On the renewal of the war he was appointed to the brig , in which for the next year he was employed on the coast of France. On the morning of 8 May 1804 he had been blown by stress of weather into Quiberon Bay, and was off the mouth of the Vilaine, when the wind died away. Some seventeen French gunboats came out of the river, and surrounded the brig, which the calm rendered almost defenceless against such odds; after being pounded for two hours, the brig was compelled to surrender. Wright was sent to Paris and again confined as a close prisoner in the Temple.

He was subjected to repeated examinations as to whether he had not put on shore in France some royalist agents: Georges, Pichegru, Rivière, and others were named. Wright refused to answer to the interrogations; and to this refusal he adhered, in spite of many threats of ill-treatment.
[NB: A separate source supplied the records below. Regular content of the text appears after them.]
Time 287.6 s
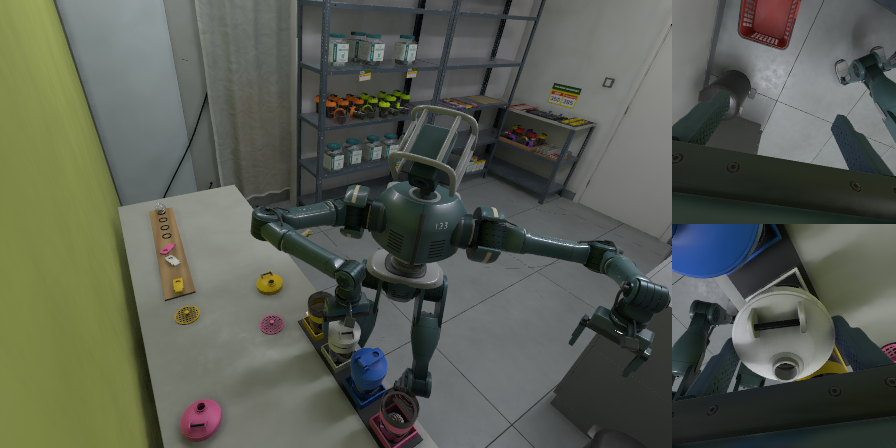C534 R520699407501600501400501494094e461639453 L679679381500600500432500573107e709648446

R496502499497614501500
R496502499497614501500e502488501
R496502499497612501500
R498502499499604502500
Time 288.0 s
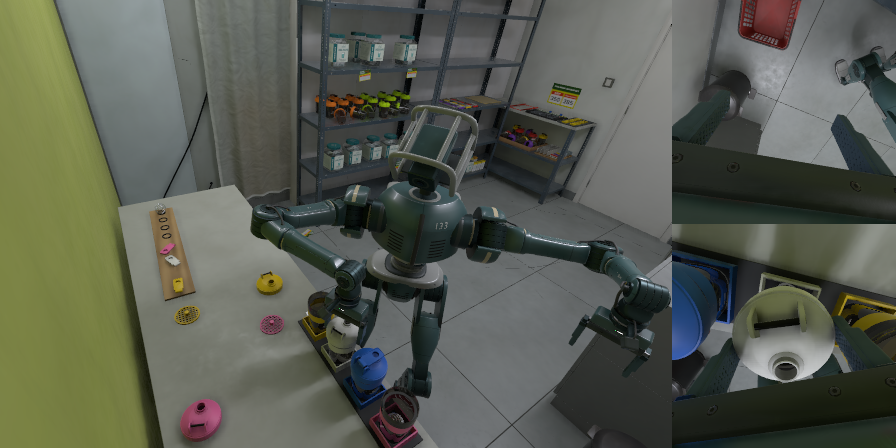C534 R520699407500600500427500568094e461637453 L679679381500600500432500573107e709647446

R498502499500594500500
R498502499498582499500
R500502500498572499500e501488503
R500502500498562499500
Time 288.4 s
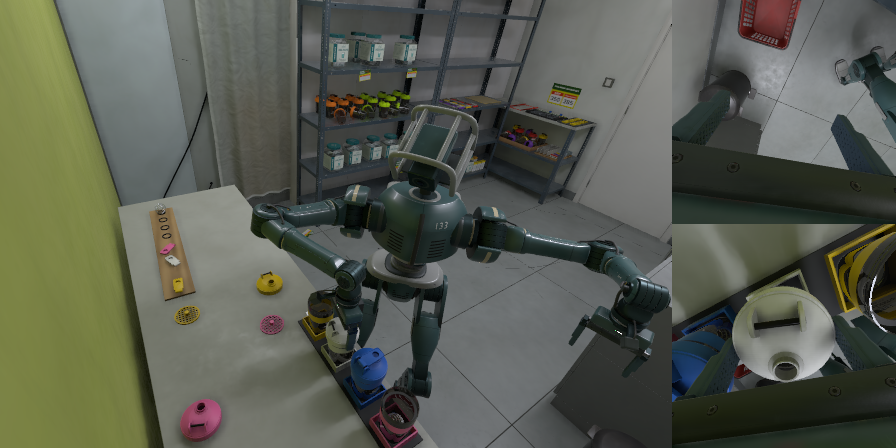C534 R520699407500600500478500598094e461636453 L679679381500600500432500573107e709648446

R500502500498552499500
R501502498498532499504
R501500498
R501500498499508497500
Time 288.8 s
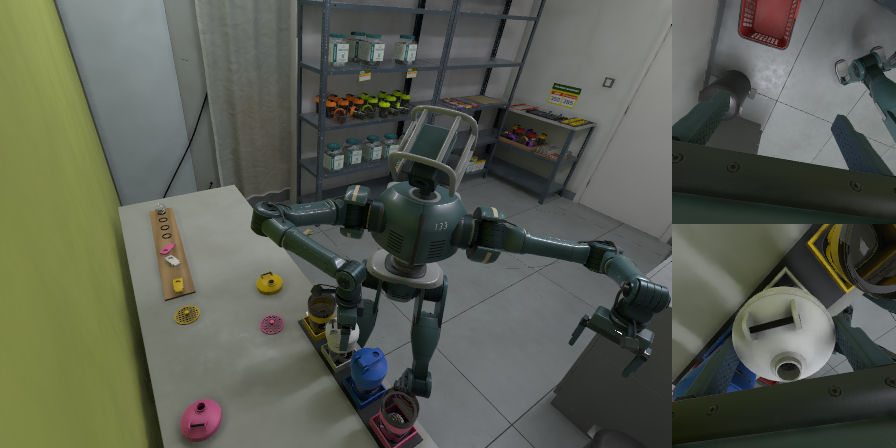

After being detained for nearly eighteen months it was announced that he had committed suicide on the night of 27/28 October 1805. It was immediately said in England that if he was dead he had been murdered; and, in fact, so little was it believed by the British authorities that his name was not removed from the Navy List till the autumn of 1807.

===Investigation===

After the Restoration Sir Sidney Smith and others made unofficial inquiries in Paris which were claimed to prove that he was murdered. According to the evidence which Smith collected, the body was found on the bed with the sheet drawn up to the chin, the razor—with which the throat had been cut to the bone—closed, and the hand which grasped it pressing the thigh. There was some blood about the room, but none on the sheet. Great weight was attached to this and other stories but their evidential value is unclear. It has also been noted that his letters were in good and determined spirit, and no cause for any great depression was shown.

An alleged factor—the news of Mack's surrender at the Battle of Ulm—is said by some to absurd, especially to a naval officer who had also the news of Trafalgar. On the other hand, it is difficult to see what Bonaparte had to gain by murdering Wright. At St. Helena he pooh-poohed the idea, and said that if he had interfered it would have been to order Wright to be tried as a spy and shot, though nothing in the accepted laws of war would condemn an officer as a spy for landing men who might be objectionable to the enemy's government. In the total absence of trustworthy evidence, and the want of motive for either murder or suicide, it may be suggested that Wright died from natural causes—an affection of the heart, for instance—and that the French government took a mean revenge on the man who had given them a good deal of trouble by alleging suicide.